About 7 years ago, I ended up in a similar Twilight Zone-y emergency room on a Friday night (not for a cat bite, but something that could've been bad if it were something, but turned out to be nothing). Sandwiched between the gurgling chat of the drunks and the screeching of a woman who very loudly and continually kept insisting she was psychotic (I believed her), I was fascinated. Made a hell of a story, which I think is the least you should get when you show up around noon and get discharged at 5am.

9:57 PM  
Anonymous Anonymous said...

I hope you haven't been in horrible pain. I hate taking pain pills too except under extreme duress. We here in Western Mass also have an ER from hell. It's scary. Of course only you could have written about your adventure with our health care system and made me laugh.

7:14 PM  
Anonymous FurBabyMom said...

Wow.

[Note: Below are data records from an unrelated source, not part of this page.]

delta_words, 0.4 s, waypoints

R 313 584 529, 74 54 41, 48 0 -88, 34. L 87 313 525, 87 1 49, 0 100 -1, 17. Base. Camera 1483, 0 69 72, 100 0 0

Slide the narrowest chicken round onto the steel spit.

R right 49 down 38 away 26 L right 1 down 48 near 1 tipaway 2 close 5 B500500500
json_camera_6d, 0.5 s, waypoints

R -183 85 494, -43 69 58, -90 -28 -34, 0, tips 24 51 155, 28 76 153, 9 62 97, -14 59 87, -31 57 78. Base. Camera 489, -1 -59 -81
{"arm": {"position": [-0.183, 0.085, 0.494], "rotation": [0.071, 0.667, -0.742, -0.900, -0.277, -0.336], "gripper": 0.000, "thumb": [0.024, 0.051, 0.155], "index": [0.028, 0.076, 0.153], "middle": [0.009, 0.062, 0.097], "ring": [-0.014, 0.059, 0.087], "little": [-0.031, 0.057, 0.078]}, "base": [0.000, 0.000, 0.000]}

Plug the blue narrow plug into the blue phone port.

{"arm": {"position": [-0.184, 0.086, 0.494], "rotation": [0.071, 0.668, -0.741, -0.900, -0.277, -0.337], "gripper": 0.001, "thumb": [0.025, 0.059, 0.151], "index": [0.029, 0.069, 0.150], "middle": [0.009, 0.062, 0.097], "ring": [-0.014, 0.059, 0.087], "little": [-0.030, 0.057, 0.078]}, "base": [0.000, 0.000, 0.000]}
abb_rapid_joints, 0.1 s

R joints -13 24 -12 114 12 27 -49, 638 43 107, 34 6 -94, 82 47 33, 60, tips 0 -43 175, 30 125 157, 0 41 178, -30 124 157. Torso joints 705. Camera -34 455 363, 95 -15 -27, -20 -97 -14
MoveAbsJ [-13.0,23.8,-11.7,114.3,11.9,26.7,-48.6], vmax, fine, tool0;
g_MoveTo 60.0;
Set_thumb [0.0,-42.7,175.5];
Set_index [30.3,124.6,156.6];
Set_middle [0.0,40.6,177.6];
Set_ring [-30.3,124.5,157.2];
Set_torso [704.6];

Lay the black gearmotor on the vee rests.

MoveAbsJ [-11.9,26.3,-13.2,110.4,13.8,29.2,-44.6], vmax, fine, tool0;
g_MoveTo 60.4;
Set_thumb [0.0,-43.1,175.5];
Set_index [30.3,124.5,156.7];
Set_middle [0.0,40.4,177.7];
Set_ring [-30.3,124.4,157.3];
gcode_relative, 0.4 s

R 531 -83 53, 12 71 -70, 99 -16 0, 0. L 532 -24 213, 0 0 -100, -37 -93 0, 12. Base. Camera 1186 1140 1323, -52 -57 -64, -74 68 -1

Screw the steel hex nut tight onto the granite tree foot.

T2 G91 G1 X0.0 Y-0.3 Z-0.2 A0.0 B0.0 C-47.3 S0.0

What a day. Glad you finally got treated, and hope your finger is healing nicely! Thx for making me lol with your description of your day from hell. By the way, having only recently discovered your blog, I've been reading some of your archived entries and I want you to know how much laugher and amusement you have given me. You're really a treasure. You are so refreshing, and I love your humor and take on things. I also really appreciate your values. Thx for sharing yourself with all of us readers! :)

7:07 PM  
Blogger Cher said...

Good Humor! Sorry for your injury. I hope your new feline resident displays a sweet side soon!

1:38 PM  
Anonymous Anonymous said...

Not really a comment about this posting, but:
I just heard a bit on NPR about cul-de-sac communes in LA. Since you're my only "friend" in LA, I thought of you. Do you know of such things? What's your neighborhood like? Future blog subject?

4:32 PM  
Blogger Kate said...

I found you blog via jennsylvania - this post brought sympathetic little tears to my eyes! I had to go to ER about a month ago for a nasty gallbladder attack and was treated to seven colorful hours in the waiting room surrounded by people bleeding all over the floor, drunk guys crapping themselves and a methed-out teenager girl trying to kick the police office that had her in handcuffs...I finally resorted to sobbing quietly in the fetal position until they took me back to a room (at which point my doc nearly choked when he realized that I had been marked as an "emergent" triage due to the pain in my right side, yet had still be forced to wait for 7 hours - he mentioned scary things like bursting organs and possible sepsis before loading me full of morphine). I told my finance that in the future nothing short of a gunshot wound to the head would get me into an emergency room again. I hope your finger is back to normal!

12:09 PM  
Anonymous La BellaDonna said...

I HATE emergency rooms. I had recently broken a finger, and didn't want to go to the emergency room. It was a small finger.* I said, Fine. If I break a more important finger, I'll go to the emergency room.

Less than a week later, you guessed it: I broke a More Important Finger. Snapped the tip right off, where the tendon is attached so that it can flex. Off I trundled to the doctor.

*That finger I didn't take to the emergency room? The top joint now points 45 degrees to the left.